One of the things I’ve been doing while I have time off is catch up on my reading. Between looking after Amy, household chores, optometrist and dentist visits, etc. I’ve been reading bits and pieces of two books. One is Natural Capitalism, which is certainly thought provoking even though its conclusions might be a bit misguided, and the other is George Varghese’s Network Algorithmics. So far I’m only up to chapter eight, and it has been a mixed bag. For one thing, the author makes lots of untrue claims about Fibre Channel, which he persistently misspells as FiberChannel. On the other hand, much of the material should be familiar to readers of my own server design article, and it’s nice to see a book-length treatment of such an important but often-neglected technical area. Chapter five on avoiding copies and chapter six on avoiding context switches should be particularly familiar. I think Varghese mostly Gets It, though I suspect he’s a better techie than he is a writer because he often seems to start with a good point and then lose his way in subsequent levels of elaboration. For example, at the start of chapter eight he’s trying to explain why “early demultiplexing” … basically the idea of examining an incoming packet and putting it on a specific queue immediately instead of leaving it on a common queue where it might block other more important packet … is a good idea. Among his justifications are ease/efficiency of implementing protocols in user space, and early checking of things like packet lengths. I’ll address each of these in turn.
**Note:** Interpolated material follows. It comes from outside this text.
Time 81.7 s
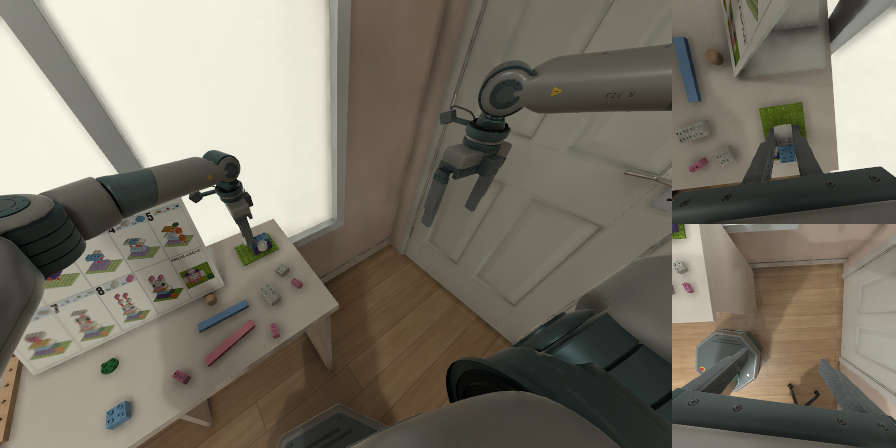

Varghese is obviously fond of user-level protocol implementations. I’m not. Perhaps the difference lies in the environments in which we’ve worked. User-level protocol implementations can work very well in “closed” environments where one has full control over what activities occur on the system and what users have access. Unfortunately, these advantages are rapidly overshadowed in a more “open” general-purpose environment. To see why, consider resource management. In a closed system, one can exercise a certain amount of preemptive control over resource usage. Analyses can be done under a finite set of circumstances, determining resource-allocation rules that can be used to determine optimal allocation strategies and/or to set rules that programmers within the system must live by. In an open system such analysis, specialization and rule enforcement are impossible. Protecting users from one another in such a system is mandatory, even though it saps performance and increases code complexity. As it turns out, also, many systems one might think of as closed (e.g. Revivio’s) are really open because they rely on technology from an open-system world and/or integrate multiple third-party components that lack the kind of design coherence that Varghese seems to assume.

On the second point, of prechecking lengths, Varghese refers to one of his “15 Principles Used to Overcome Network Bottlenecks” which are sort of an inverse of my “Four Horsemen of Poor Performance” and are ubiquitously referred to in the book as Pn (where n is the rule number).

For example, rather than have each layer protocol check for packet lengths, this can be done just once in the spirit of P1, avoiding obvious waste.

I object to this suggestion on two counts. First, combining these checks requires that the low-level code know the packet formats for every protocol above it. Ick. This is not just an aesthetic “layers are pretty” objection either; in an open system the complete set of upper-layer protocols can not be known until run time. Enabling upper-layer code to “teach” lower-layer code about packet formats both constrains those formats and introduces massive amounts of API complexity. The second objection is that Varghese is applying the wrong rule. Instead of applying P1, Varghese should be applying P2b (evaluate lazily). Under load, it’s likely that a fairly high percentage of packets will get dropped, and precalculating anything for about-to-be-dropped packets is a waste. One might argue that this is a violation of the principle of optimizing for the common case (which I know from Hennessy and Patterson) but it’s actually an application of another rule that doesn’t make Varghese’s list.

Always know what you’re optimizing for.

Most people should be optimizing for the high-load case because the low-load case mostly takes care of itself. For example, nobody’s going to care if your web server handles a single request 10% faster if everything that the web server does is less than 1% of the network latency anyway. They might care, however, if your server handles high load 10% better so they only need to provision nine servers for an application instead of ten. When designing to maximize throughput, you must always think in terms of the characteristics of the system under load, not at idle, and they’re often very different. Interestingly, this is where Varghese could have backed into the correct answer because he phrased his P11 as optimization of the expected case rather than the common case. High load is the expected (if not common) case, and under high load packet drops are frequent. Thus an application of P11 followed by P2b suggests that we should avoid precalculation in this case, which I believe is the correct answer.

So I think Varghese got this one wrong. Big deal. It’s still (so far) a good book on a subject near and dear to my heart. Experts disagree all the time, and even if I don’t get anything out of the book besides an opportunity to state my case on some of the issues Varghese raises it will have been worth it.